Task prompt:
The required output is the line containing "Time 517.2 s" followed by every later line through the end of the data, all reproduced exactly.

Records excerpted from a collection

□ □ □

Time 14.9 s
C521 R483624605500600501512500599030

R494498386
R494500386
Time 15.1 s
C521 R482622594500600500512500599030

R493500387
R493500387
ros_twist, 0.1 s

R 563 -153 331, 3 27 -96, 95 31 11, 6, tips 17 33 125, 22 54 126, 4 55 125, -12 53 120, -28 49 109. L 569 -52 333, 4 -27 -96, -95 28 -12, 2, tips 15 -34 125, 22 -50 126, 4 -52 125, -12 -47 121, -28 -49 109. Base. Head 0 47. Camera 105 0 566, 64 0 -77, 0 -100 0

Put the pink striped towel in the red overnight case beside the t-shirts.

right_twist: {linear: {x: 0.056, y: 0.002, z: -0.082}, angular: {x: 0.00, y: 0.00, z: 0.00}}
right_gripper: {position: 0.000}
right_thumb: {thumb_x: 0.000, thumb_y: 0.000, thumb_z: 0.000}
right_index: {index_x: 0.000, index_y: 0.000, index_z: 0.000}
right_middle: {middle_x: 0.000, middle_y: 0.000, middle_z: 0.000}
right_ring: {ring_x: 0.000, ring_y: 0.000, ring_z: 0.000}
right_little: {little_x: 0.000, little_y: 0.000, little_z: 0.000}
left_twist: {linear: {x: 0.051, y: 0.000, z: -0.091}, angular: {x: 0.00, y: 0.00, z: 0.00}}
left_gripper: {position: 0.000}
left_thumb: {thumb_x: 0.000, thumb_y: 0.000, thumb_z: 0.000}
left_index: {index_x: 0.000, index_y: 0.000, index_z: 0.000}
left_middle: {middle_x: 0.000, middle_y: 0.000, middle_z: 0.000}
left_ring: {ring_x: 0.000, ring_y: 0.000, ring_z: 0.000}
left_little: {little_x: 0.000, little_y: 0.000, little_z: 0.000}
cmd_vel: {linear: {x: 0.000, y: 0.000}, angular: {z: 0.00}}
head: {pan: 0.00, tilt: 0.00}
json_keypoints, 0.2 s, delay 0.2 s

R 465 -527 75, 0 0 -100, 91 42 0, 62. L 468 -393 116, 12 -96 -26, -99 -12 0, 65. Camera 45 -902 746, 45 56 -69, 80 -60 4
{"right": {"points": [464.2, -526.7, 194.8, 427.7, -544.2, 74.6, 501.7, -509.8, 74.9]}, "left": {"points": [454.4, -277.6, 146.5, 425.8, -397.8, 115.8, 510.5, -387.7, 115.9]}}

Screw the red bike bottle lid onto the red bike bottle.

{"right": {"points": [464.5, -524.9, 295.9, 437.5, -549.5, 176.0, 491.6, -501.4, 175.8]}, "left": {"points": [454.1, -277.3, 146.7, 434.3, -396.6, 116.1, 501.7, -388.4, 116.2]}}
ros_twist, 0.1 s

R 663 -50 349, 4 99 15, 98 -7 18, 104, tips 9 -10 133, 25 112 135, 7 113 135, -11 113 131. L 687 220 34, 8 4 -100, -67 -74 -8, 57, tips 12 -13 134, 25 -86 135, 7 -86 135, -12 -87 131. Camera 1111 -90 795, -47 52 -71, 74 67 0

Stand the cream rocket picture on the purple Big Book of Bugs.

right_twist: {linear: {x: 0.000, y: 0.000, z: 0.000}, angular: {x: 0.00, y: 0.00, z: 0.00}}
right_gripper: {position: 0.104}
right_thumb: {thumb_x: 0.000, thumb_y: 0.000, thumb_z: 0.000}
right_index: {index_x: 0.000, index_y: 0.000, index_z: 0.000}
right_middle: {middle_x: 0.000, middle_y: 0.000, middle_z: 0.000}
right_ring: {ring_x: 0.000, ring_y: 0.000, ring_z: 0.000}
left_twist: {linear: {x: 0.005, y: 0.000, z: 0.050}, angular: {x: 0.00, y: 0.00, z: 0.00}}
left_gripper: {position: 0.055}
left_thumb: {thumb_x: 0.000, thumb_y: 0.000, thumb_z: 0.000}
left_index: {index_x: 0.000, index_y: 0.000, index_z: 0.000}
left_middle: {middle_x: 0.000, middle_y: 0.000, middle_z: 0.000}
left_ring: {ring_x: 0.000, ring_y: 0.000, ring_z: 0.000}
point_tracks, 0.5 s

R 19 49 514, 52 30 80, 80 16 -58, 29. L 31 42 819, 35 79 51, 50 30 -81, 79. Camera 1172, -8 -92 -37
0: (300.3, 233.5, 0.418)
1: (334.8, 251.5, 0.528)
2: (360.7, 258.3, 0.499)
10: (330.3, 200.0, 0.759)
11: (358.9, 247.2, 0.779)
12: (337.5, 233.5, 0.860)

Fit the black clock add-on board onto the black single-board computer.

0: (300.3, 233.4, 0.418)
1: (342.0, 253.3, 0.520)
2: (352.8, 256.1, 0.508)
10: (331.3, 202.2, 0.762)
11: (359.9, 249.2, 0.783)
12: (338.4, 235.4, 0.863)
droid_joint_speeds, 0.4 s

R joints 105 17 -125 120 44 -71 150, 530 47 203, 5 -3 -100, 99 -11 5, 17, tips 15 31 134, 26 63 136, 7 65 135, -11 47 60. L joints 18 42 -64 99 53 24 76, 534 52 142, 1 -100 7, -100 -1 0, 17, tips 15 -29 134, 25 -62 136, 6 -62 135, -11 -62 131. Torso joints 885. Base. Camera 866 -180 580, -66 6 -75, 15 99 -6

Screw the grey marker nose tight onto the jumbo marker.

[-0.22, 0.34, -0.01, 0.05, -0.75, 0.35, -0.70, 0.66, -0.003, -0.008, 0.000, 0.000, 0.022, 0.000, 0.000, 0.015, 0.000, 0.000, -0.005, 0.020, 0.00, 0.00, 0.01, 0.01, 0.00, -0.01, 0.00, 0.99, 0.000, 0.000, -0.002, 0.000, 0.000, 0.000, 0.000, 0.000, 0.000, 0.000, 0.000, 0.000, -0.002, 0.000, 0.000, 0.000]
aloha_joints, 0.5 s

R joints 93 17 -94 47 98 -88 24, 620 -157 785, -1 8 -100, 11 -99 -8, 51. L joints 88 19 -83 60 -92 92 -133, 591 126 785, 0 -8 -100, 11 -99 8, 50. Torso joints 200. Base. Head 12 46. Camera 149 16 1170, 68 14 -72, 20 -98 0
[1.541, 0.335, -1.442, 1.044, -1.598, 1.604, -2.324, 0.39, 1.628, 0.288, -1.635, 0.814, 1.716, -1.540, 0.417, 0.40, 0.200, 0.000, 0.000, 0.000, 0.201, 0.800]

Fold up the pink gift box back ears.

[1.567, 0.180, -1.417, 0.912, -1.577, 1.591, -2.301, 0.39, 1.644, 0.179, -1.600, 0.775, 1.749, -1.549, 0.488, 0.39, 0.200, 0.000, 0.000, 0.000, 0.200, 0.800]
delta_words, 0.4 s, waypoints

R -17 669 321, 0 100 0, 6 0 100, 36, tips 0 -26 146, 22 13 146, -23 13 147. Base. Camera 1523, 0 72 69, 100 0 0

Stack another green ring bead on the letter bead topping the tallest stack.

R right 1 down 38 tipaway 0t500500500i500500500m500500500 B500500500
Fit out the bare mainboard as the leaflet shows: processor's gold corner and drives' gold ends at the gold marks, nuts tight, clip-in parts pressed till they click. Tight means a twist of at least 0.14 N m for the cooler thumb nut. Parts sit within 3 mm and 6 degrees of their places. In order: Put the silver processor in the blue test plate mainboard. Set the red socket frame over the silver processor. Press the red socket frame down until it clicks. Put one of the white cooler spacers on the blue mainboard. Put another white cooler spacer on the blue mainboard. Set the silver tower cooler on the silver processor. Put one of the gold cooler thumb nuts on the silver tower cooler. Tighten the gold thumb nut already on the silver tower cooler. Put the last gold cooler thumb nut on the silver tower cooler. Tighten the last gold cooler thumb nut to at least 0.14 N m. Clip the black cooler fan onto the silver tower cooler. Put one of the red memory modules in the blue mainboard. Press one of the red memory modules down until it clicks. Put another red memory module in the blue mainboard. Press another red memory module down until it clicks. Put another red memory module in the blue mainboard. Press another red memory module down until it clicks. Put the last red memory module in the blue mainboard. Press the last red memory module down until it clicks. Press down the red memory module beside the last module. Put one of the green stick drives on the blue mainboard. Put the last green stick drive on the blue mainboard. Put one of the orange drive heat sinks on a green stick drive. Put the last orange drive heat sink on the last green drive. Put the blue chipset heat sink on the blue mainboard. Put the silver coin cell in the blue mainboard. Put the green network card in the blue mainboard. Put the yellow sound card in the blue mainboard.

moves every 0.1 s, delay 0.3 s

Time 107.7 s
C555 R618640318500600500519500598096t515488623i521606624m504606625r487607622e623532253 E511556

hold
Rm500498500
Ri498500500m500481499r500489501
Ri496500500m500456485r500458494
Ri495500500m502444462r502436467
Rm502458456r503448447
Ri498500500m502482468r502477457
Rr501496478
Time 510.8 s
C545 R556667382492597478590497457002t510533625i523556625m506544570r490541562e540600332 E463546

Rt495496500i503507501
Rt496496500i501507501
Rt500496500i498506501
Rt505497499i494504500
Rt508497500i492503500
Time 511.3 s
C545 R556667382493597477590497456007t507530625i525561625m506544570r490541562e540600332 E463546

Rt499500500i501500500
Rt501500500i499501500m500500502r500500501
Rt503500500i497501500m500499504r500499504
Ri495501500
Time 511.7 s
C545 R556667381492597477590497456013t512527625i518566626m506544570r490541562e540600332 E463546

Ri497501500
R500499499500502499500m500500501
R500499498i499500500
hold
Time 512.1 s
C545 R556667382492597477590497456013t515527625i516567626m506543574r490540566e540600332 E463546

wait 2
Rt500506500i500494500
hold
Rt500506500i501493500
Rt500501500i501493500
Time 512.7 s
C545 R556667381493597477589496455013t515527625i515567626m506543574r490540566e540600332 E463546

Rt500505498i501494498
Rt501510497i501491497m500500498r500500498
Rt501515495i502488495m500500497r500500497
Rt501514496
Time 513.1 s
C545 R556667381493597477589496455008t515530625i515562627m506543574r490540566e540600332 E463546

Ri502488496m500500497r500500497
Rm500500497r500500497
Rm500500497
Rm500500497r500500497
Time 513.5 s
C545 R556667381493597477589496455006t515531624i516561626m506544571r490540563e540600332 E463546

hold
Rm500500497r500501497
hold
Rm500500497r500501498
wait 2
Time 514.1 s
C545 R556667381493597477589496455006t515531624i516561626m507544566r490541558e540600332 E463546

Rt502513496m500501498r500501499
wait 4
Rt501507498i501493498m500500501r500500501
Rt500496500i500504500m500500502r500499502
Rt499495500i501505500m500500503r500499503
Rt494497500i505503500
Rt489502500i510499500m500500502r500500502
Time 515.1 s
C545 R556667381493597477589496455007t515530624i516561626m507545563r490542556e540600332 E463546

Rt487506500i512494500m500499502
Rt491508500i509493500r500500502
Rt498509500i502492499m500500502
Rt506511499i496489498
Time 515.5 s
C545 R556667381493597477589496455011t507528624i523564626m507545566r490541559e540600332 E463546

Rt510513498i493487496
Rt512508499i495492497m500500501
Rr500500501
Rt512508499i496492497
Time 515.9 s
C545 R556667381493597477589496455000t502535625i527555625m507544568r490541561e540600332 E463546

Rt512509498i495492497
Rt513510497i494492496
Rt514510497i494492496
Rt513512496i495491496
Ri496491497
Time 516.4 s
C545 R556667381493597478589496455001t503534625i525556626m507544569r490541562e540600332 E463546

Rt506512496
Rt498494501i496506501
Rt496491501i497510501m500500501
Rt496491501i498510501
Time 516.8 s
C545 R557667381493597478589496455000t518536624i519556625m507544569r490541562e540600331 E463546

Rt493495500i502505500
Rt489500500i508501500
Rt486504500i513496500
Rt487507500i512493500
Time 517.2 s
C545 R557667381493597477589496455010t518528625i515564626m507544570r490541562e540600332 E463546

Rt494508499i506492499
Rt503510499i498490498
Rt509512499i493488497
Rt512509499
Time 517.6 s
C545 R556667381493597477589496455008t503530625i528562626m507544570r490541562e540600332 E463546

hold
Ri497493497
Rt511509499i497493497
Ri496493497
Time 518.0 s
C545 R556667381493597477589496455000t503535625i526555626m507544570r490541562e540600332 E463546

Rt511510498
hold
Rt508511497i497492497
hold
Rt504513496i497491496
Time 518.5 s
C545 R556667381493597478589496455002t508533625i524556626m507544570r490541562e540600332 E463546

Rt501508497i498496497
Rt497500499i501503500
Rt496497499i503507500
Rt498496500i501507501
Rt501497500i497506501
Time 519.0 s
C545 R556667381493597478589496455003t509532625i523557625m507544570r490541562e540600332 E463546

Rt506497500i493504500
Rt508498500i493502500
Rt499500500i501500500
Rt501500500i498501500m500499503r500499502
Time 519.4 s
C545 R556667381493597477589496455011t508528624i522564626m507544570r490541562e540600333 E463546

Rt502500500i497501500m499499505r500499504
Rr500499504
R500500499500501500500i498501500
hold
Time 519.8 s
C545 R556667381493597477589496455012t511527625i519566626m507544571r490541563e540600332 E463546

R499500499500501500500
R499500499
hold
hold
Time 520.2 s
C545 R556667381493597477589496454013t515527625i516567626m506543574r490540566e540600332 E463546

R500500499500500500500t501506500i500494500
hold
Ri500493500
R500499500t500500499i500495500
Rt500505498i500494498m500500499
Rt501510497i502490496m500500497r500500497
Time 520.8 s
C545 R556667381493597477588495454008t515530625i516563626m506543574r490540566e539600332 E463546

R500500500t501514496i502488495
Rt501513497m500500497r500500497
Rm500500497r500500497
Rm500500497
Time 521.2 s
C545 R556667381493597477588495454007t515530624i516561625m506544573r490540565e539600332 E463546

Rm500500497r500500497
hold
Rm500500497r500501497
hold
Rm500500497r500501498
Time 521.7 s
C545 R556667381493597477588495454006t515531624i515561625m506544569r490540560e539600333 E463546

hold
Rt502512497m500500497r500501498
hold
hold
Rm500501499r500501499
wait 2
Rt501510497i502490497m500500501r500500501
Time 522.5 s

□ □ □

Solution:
Time 517.2 s
C545 R557667381493597477589496455010t518528625i515564626m507544570r490541562e540600332 E463546

Rt494508499i506492499
Rt503510499i498490498
Rt509512499i493488497
Rt512509499
Time 517.6 s
C545 R556667381493597477589496455008t503530625i528562626m507544570r490541562e540600332 E463546

hold
Ri497493497
Rt511509499i497493497
Ri496493497
Time 518.0 s
C545 R556667381493597477589496455000t503535625i526555626m507544570r490541562e540600332 E463546

Rt511510498
hold
Rt508511497i497492497
hold
Rt504513496i497491496
Time 518.5 s
C545 R556667381493597478589496455002t508533625i524556626m507544570r490541562e540600332 E463546

Rt501508497i498496497
Rt497500499i501503500
Rt496497499i503507500
Rt498496500i501507501
Rt501497500i497506501
Time 519.0 s
C545 R556667381493597478589496455003t509532625i523557625m507544570r490541562e540600332 E463546

Rt506497500i493504500
Rt508498500i493502500
Rt499500500i501500500
Rt501500500i498501500m500499503r500499502
Time 519.4 s
C545 R556667381493597477589496455011t508528624i522564626m507544570r490541562e540600333 E463546

Rt502500500i497501500m499499505r500499504
Rr500499504
R500500499500501500500i498501500
hold
Time 519.8 s
C545 R556667381493597477589496455012t511527625i519566626m507544571r490541563e540600332 E463546

R499500499500501500500
R499500499
hold
hold
Time 520.2 s
C545 R556667381493597477589496454013t515527625i516567626m506543574r490540566e540600332 E463546

R500500499500500500500t501506500i500494500
hold
Ri500493500
R500499500t500500499i500495500
Rt500505498i500494498m500500499
Rt501510497i502490496m500500497r500500497
Time 520.8 s
C545 R556667381493597477588495454008t515530625i516563626m506543574r490540566e539600332 E463546

R500500500t501514496i502488495
Rt501513497m500500497r500500497
Rm500500497r500500497
Rm500500497
Time 521.2 s
C545 R556667381493597477588495454007t515530624i516561625m506544573r490540565e539600332 E463546

Rm500500497r500500497
hold
Rm500500497r500501497
hold
Rm500500497r500501498
Time 521.7 s
C545 R556667381493597477588495454006t515531624i515561625m506544569r490540560e539600333 E463546

hold
Rt502512497m500500497r500501498
hold
hold
Rm500501499r500501499
wait 2
Rt501510497i502490497m500500501r500500501
Time 522.5 s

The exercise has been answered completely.